ヨーク(YOKE)の2023年秋冬コレクションが、2023年3月15日(水)、東京国際フォーラムにて発表された。
今季のヨークのインスピレーション源となったのは、20世紀で最も影響力があると言われているイギリスの抽象画家、ベン・ニコルソンによる作品。ベンは徹底して幾何学的な模様や、白く淡い色の作品を生み出し続け、イギリスの抽象芸術を牽引しただけでなく、ヨーロッパにおいても現代美術の発展に大きく貢献した。
そんなベンの作品から、デザイナーの寺田典夫は、「重ねる」「陰影」「線」「幾何学」「カラーブロッキング」の5つのキーワードを連想。それぞれのキーワードを表現したルックを提案する。

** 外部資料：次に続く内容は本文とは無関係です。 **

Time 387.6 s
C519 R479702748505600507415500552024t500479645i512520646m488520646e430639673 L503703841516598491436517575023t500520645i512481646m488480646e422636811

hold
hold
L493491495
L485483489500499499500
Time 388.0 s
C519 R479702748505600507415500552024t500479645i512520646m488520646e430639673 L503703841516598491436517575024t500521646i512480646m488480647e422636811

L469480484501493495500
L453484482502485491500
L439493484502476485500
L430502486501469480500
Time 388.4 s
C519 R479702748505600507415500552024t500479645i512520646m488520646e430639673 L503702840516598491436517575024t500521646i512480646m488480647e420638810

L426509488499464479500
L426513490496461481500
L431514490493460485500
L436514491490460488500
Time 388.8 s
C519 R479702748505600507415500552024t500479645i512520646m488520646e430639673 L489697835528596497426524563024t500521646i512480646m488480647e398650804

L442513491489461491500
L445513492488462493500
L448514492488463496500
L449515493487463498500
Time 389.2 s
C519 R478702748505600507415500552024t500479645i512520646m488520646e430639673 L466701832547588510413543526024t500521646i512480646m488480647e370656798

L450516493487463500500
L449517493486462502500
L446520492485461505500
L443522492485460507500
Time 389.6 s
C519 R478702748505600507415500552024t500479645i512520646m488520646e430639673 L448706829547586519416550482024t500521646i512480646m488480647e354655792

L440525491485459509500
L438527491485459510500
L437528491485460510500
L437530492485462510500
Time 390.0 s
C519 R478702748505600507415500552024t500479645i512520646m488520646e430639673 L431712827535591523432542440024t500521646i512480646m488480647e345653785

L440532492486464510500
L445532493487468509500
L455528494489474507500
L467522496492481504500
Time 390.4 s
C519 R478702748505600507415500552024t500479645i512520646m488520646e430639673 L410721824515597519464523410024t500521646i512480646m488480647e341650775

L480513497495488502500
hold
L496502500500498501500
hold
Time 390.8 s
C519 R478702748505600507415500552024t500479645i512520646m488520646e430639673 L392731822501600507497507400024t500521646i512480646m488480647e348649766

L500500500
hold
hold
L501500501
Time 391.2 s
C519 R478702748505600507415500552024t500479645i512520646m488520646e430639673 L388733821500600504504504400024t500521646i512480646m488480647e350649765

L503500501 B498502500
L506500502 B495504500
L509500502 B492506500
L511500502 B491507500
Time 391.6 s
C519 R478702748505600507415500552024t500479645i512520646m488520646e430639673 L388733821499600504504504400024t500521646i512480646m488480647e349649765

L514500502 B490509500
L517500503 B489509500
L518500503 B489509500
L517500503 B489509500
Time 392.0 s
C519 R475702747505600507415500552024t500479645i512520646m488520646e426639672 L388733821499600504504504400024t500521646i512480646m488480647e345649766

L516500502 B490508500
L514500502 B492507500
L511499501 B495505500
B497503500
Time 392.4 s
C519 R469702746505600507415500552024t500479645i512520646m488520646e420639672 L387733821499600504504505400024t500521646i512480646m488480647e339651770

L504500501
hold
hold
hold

印象的なのは、シンプルな線や幾何学的な模様の重なりだ。コートやセットアップなどの衣服の上に、シンプルな線や図形を配置した。いずれも作品から着想を得た境界線を持たない淡い色合いと、アクセントとなるレッドやブルーなどのカラーを差し込むことで幾何学的な模様を際立たせている。
トレンチコートやダッフルコートに施された布の重なりも目を惹く。複数重ねた布地が、モデルの歩みに合わせて軽やかに揺れ動いている。また、ウォッシュドデニムのジャケットは、複数のジャケットを重ねて転写させることで独特な模様を作り出した。
目を凝らせば見えてくる「陰影」は、布に立体感を持たせるボンディング加工により生じさせた。ロングコートにあしらわれ、静かに、だがはっきりとその影を落としている。
ダウンジャケットは、様々なフォルムや色の組み合わせで遊び心を反映。袖は肩から袖先にかけて何パーツにも切り離せるように、さらには丈も何段階にも分けて切り離せるように設計した。パーツを切り離していくと、ベストやミディアム丈など多様なシルエットだけでなく、異なる色を組み合わせてカラーブロックを作り出すこともできる。